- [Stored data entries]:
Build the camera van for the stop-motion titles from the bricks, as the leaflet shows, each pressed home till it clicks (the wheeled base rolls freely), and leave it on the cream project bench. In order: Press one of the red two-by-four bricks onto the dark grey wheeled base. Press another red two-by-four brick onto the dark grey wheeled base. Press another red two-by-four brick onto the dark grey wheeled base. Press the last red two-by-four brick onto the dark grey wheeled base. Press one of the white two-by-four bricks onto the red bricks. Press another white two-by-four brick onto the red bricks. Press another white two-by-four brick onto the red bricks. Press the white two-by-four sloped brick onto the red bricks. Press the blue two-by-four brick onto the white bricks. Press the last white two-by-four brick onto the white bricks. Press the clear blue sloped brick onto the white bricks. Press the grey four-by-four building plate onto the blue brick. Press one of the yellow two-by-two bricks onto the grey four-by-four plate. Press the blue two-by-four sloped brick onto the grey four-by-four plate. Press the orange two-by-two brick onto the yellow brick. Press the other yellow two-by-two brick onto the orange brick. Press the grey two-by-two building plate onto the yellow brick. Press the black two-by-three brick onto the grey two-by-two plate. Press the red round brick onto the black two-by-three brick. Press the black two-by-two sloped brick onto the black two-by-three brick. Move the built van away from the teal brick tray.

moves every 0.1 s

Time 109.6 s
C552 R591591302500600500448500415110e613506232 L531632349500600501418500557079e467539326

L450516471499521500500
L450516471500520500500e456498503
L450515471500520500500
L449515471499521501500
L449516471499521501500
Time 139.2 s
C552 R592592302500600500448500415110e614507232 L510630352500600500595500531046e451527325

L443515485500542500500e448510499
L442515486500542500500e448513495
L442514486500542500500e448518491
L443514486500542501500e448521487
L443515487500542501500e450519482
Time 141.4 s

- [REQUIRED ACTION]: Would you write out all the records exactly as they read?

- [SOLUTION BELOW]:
Build the camera van for the stop-motion titles from the bricks, as the leaflet shows, each pressed home till it clicks (the wheeled base rolls freely), and leave it on the cream project bench. In order: Press one of the red two-by-four bricks onto the dark grey wheeled base. Press another red two-by-four brick onto the dark grey wheeled base. Press another red two-by-four brick onto the dark grey wheeled base. Press the last red two-by-four brick onto the dark grey wheeled base. Press one of the white two-by-four bricks onto the red bricks. Press another white two-by-four brick onto the red bricks. Press another white two-by-four brick onto the red bricks. Press the white two-by-four sloped brick onto the red bricks. Press the blue two-by-four brick onto the white bricks. Press the last white two-by-four brick onto the white bricks. Press the clear blue sloped brick onto the white bricks. Press the grey four-by-four building plate onto the blue brick. Press one of the yellow two-by-two bricks onto the grey four-by-four plate. Press the blue two-by-four sloped brick onto the grey four-by-four plate. Press the orange two-by-two brick onto the yellow brick. Press the other yellow two-by-two brick onto the orange brick. Press the grey two-by-two building plate onto the yellow brick. Press the black two-by-three brick onto the grey two-by-two plate. Press the red round brick onto the black two-by-three brick. Press the black two-by-two sloped brick onto the black two-by-three brick. Move the built van away from the teal brick tray.

moves every 0.1 s

Time 109.6 s
C552 R591591302500600500448500415110e613506232 L531632349500600501418500557079e467539326

L450516471499521500500
L450516471500520500500e456498503
L450515471500520500500
L449515471499521501500
L449516471499521501500
Time 139.2 s
C552 R592592302500600500448500415110e614507232 L510630352500600500595500531046e451527325

L443515485500542500500e448510499
L442515486500542500500e448513495
L442514486500542500500e448518491
L443514486500542501500e448521487
L443515487500542501500e450519482
Time 141.4 s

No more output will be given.